A refrigeration cycle device including the heat exchanger 1 will now be described with reference to FIG. 5.

A refrigeration cycle device 9 includes a compressor 10 configured to compress the refrigerant, a condenser 11 configured to condense the refrigerant, an expansion valve 12 configured to expand the refrigerant, an evaporator 13 to evaporate the refrigerant, a fan 14 disposed in proximity to the condenser 11, a fan 15 disposed in proximity to the evaporator 13, and a four-way valve 16 configured to switch between the refrigerant flow directions. The air-sending device 14 corresponds to a first air-sending device in the present invention. The air-sending device 15 corresponds to a second air-sending device in the present invention. The expansion valve 12 corresponds to an expander in the present invention.

When the four-way valve 16 switches the refrigerant flow directions, the condenser 11 functions as the evaporator 13, whereas the evaporator 13 functions as the condenser 11. The heat exchanger 1 is used as at least one of the condenser 11 and the evaporator 13. The heat exchanger 1 may be used in a refrigeration cycle device including no four-way valve 16. The refrigeration cycle device 9 is included in, for example, an air-conditioning apparatus or a refrigeration apparatus.

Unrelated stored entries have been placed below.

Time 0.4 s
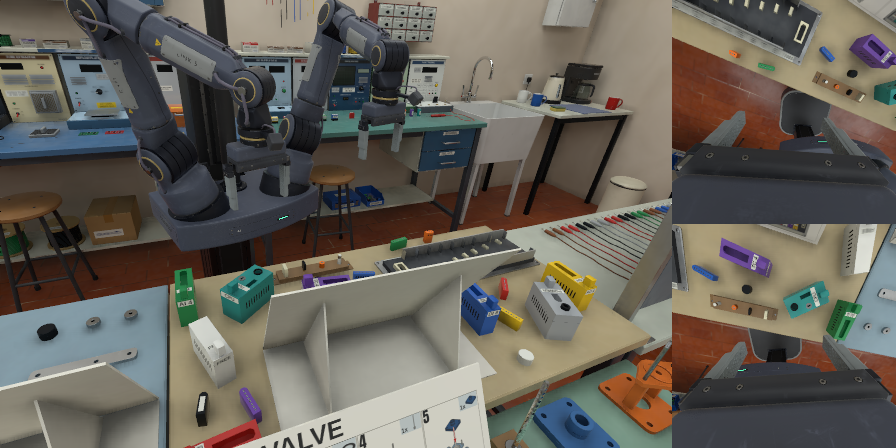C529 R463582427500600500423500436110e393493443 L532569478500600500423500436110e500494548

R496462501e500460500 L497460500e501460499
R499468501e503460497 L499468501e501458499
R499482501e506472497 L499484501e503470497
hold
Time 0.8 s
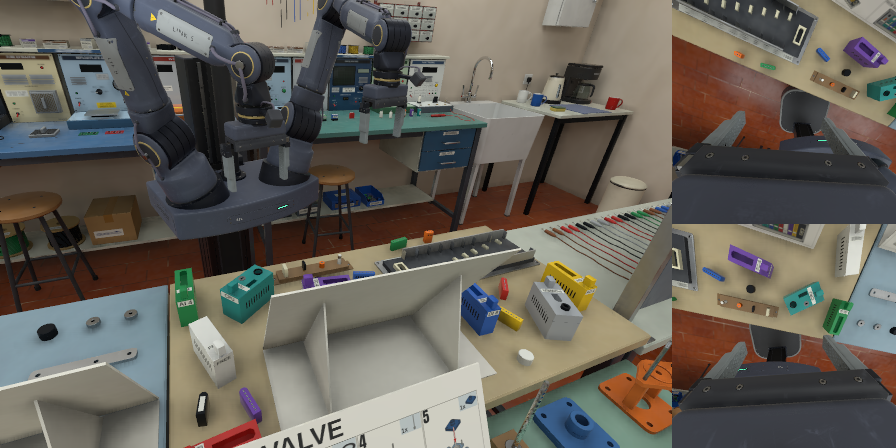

Heat exchange in the heat exchanger 1 will now be described. Air supplied to the heat exchanger 1 from the air-sending device 14 or the air-sending device 15 passes between the flat tubes 2 and comes into contact with the flat tubes 2, the corrugated fins 3, and the plate fins 4. Since the flat tubes 2 are connected to the corrugated fins 3 and the corrugated fins 3 are connected to the plate fins 4, heat of the refrigerant is transferred to the plate fins 4 through the flat tubes 2 and the corrugated fins 3. In other words, the surfaces of the flat tubes 2, the corrugated fins 3, and the plate fins 4 serve as heat transfer surfaces. These heat transfer surfaces transfer heat with the air passing through the heat exchanger 1.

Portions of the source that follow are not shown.